Scientists at the Center for Infection and Immunity (CII) at Columbia University’s Mailman School of Public Health are the first to report immune signatures differentiating two subgroups of myalgic encephalomyelitis/chronic fatigue syndrome (ME/CFS): “classical” and “atypical.” This complex, debilitating disease is characterized by symptoms ranging from extreme fatigue after exertion to difficulty concentrating, headaches, and muscle pain.
Typically, symptoms of ME/CFS begin suddenly following a flu-like infection, but a subset of cases classified by the investigators as “atypical” follows a different disease course, either from triggers preceding symptoms by months or years, or accompanied by the later development of additional serious illnesses.
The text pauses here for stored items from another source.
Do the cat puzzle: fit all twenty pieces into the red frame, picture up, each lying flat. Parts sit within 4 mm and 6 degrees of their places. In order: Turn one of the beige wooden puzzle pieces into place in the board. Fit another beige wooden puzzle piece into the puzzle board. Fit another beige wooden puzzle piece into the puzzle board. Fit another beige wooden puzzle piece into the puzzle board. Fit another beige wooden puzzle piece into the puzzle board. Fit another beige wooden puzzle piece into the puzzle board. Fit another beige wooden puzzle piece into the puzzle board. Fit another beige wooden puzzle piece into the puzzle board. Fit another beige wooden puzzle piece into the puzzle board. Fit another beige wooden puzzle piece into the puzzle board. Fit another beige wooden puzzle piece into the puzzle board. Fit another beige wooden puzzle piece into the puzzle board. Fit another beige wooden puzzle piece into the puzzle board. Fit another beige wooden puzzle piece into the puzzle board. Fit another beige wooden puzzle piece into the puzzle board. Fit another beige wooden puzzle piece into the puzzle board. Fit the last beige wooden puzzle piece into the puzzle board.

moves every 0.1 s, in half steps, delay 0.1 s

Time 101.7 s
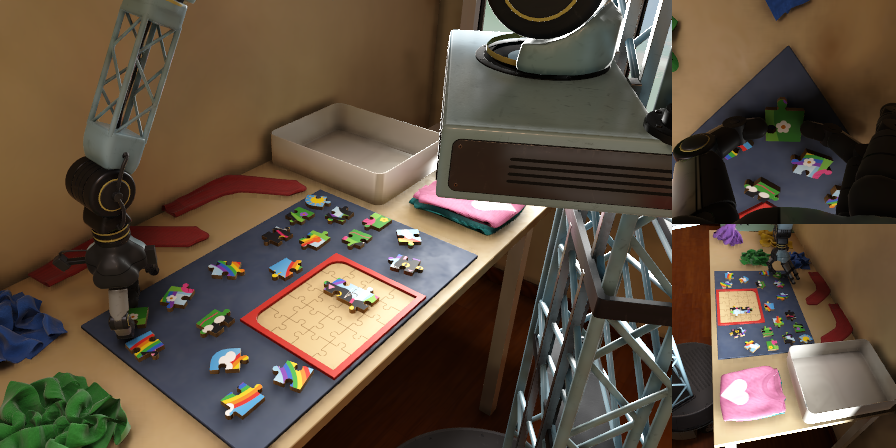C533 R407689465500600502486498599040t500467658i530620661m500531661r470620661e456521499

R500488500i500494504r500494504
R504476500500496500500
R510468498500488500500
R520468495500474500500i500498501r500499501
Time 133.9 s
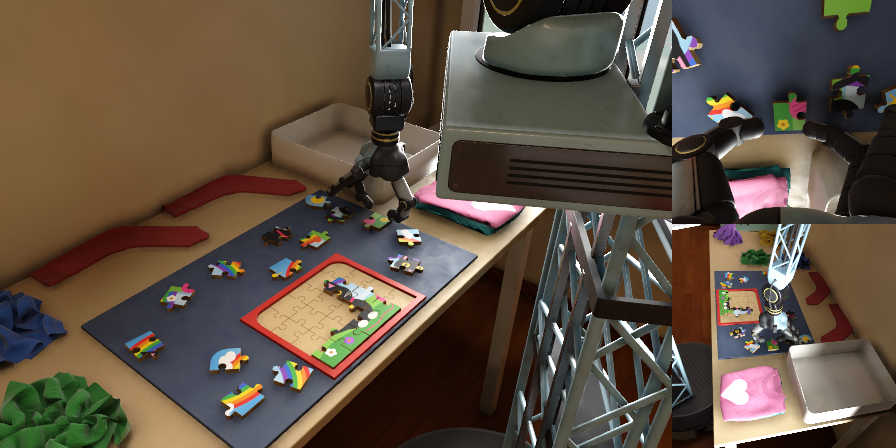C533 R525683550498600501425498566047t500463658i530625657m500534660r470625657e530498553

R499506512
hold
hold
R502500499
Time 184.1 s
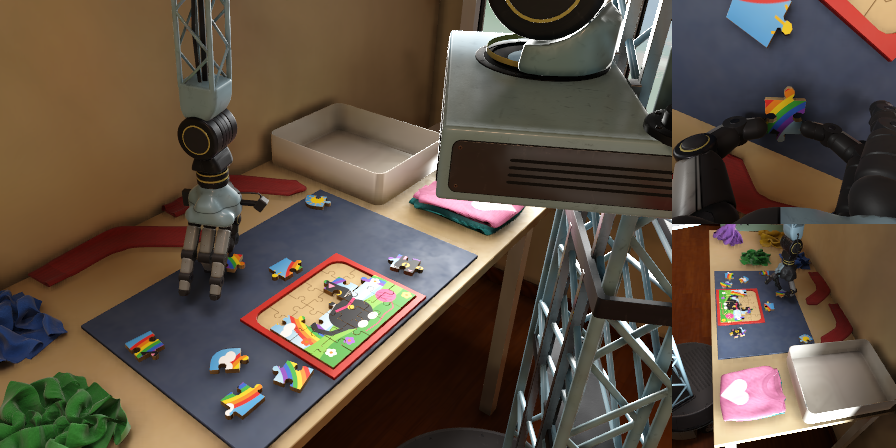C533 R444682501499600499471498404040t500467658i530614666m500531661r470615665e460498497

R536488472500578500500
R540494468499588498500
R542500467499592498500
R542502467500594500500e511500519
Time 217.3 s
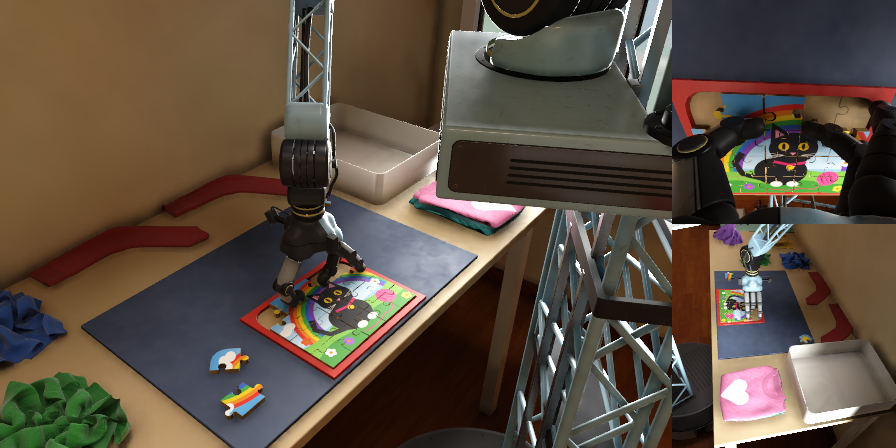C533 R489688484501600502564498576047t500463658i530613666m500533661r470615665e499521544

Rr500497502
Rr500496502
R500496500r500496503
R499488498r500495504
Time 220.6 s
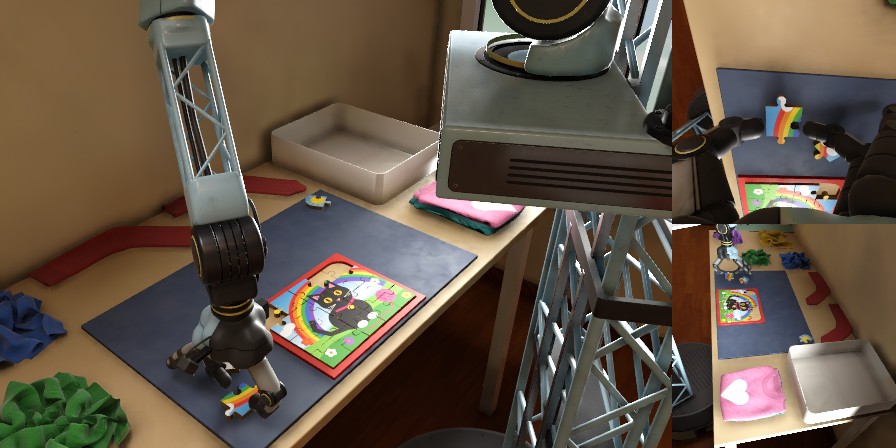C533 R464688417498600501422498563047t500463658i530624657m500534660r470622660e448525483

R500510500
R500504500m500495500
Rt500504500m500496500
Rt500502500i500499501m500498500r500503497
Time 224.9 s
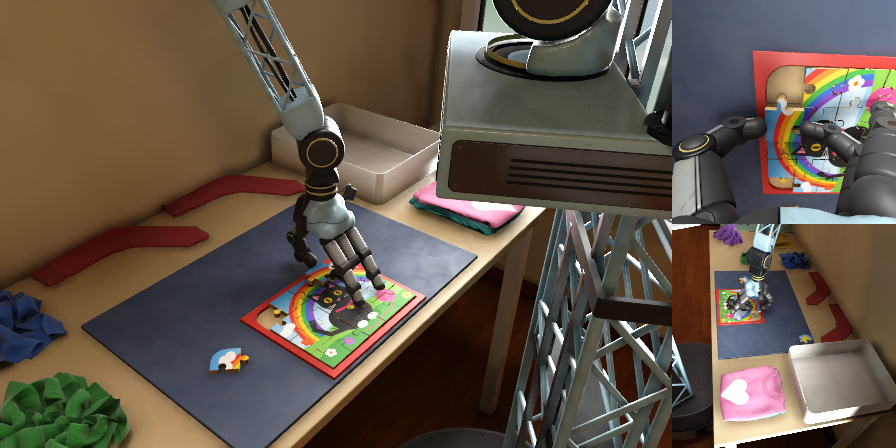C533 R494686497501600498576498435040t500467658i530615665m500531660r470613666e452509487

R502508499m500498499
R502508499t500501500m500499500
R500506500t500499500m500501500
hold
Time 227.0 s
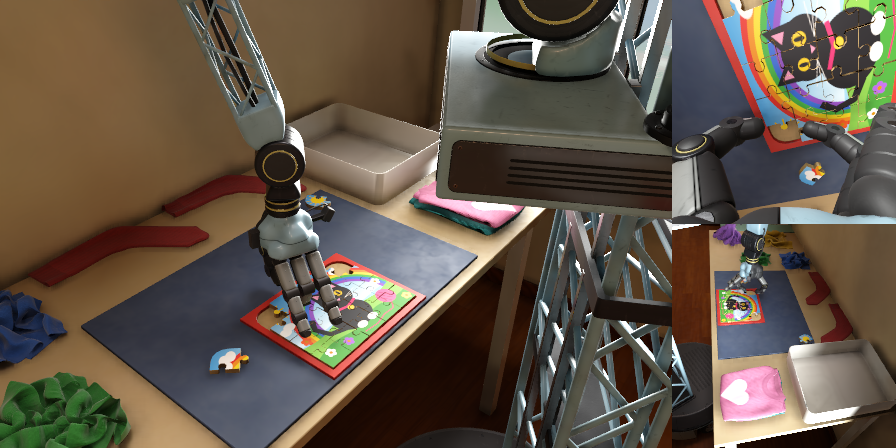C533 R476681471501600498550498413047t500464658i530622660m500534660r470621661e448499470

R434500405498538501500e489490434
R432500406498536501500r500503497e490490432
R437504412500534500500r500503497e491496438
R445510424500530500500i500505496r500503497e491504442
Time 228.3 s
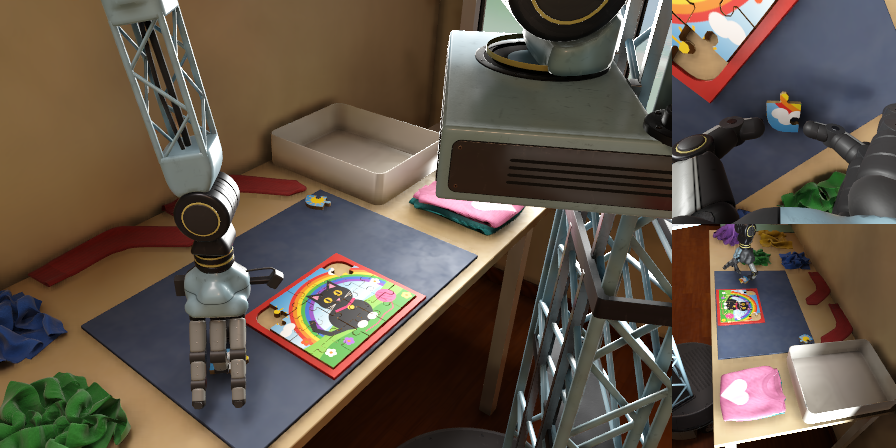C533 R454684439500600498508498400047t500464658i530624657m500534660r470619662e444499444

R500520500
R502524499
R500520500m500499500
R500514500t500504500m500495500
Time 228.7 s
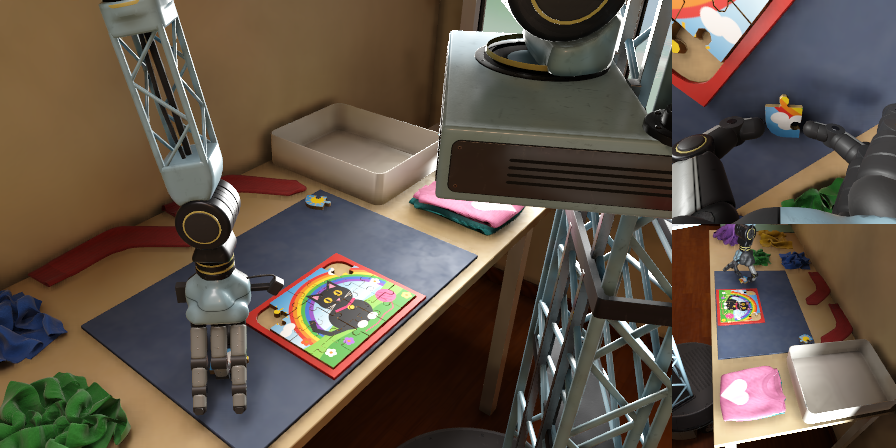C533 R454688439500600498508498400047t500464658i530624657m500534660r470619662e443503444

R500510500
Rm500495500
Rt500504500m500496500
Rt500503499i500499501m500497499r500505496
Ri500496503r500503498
To uncover evidence of these disease types, first author Mady Hornig, MD, director of translational research at CII and associate professor of Epidemiology at Mailman, and colleagues used immunoassays to measure levels of 51 immune biomarkers in cerebrospinal fluid samples taken from 32 cases of classical and 27 cases of atypical ME/CFS. All study participants were diagnosed using the same standard criteria, but atypical cases either had prior histories of viral encephalitis, illness after foreign travel or blood transfusion, or later developed a concurrent malady—seizure disorders, multiple sclerosis-like demyelinating disorders, Gulf War Illness, or a range of cancers—at rates much higher than seen in the general population.
Their analysis revealed lower levels of immune molecules in individuals with atypical ME/CFS than those with a classical presentation and course of illness, including dramatically lower levels of interleukin 7 (IL7), a protein linked to viral infections, and interleukin 17A (IL 17A) and chemokine (C-X-C motif) ligand 9 (CXCL9), inflammatory molecules implicated in a variety of neurological disorders.
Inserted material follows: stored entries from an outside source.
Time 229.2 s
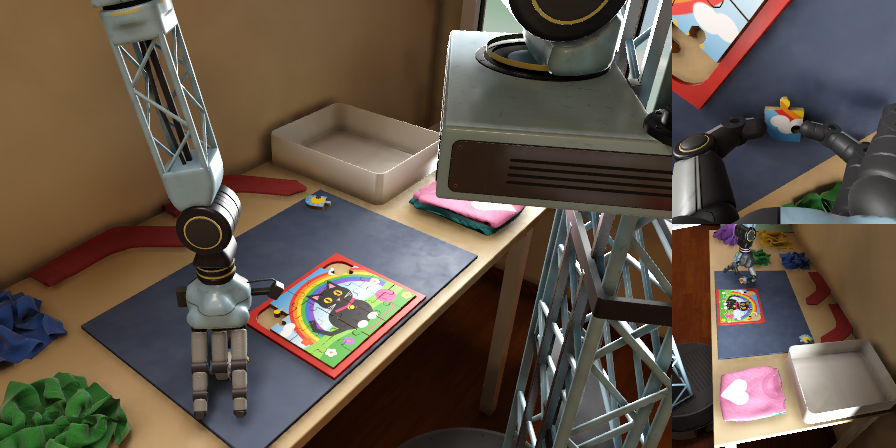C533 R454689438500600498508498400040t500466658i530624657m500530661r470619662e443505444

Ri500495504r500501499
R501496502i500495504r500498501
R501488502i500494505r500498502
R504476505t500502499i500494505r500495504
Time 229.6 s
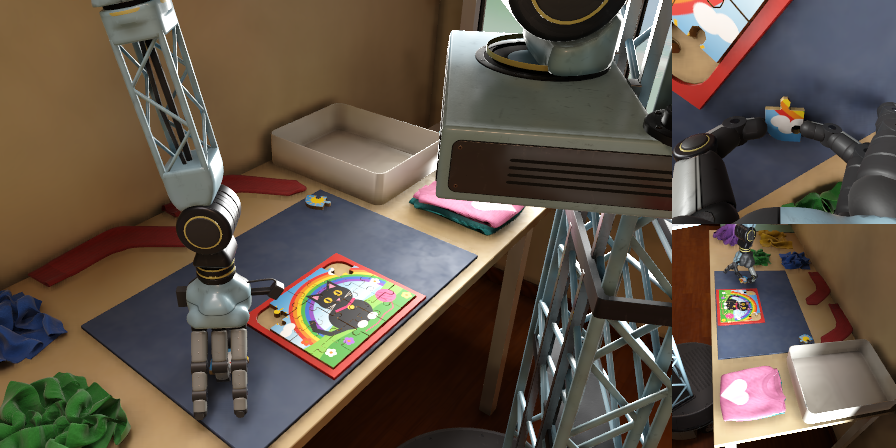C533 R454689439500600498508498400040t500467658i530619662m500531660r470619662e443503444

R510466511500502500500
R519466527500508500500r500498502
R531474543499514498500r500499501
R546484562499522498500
“We now have biological evidence that the triggers for ME/CFS may involve distinct pathways to disease, or, in some cases, predispose individuals to the later development of serious comorbidities,” says Hornig. “Importantly, our results suggest that these early biomarker profiles may be detectable soon after diagnosis of ME/CFS, laying a foundation for better understanding of and treatments for this complex and poorly understood illness.”
“Early identification of patients who meet the usual clinical criteria when first diagnosed but then go on to develop atypical features would help clinicians like myself identify and treat these complex cases and even prevent fatal outcomes,” says co-author Daniel L. Peterson, MD, principal clinician at Sierra Internal Medicine in Incline Village, NV.
The new study builds on earlier research by Hornig and collaborators that found robust evidence of distinct stages in ME/CFS. A pair of 2015 publications based on analyses of blood and cerebrospinal fluid showed differences in the immune signatures of ME/CFS patients who had the disease for three years or less as compared with those who had been ill for more than three years. The researchers reported that patients were flush with cytokines and chemokines until around the three-year mark—suggesting an over-activated immune response in that phase of the illness; thereafter the immune system showed evidence of “exhaustion,” and levels of immune molecules dropped.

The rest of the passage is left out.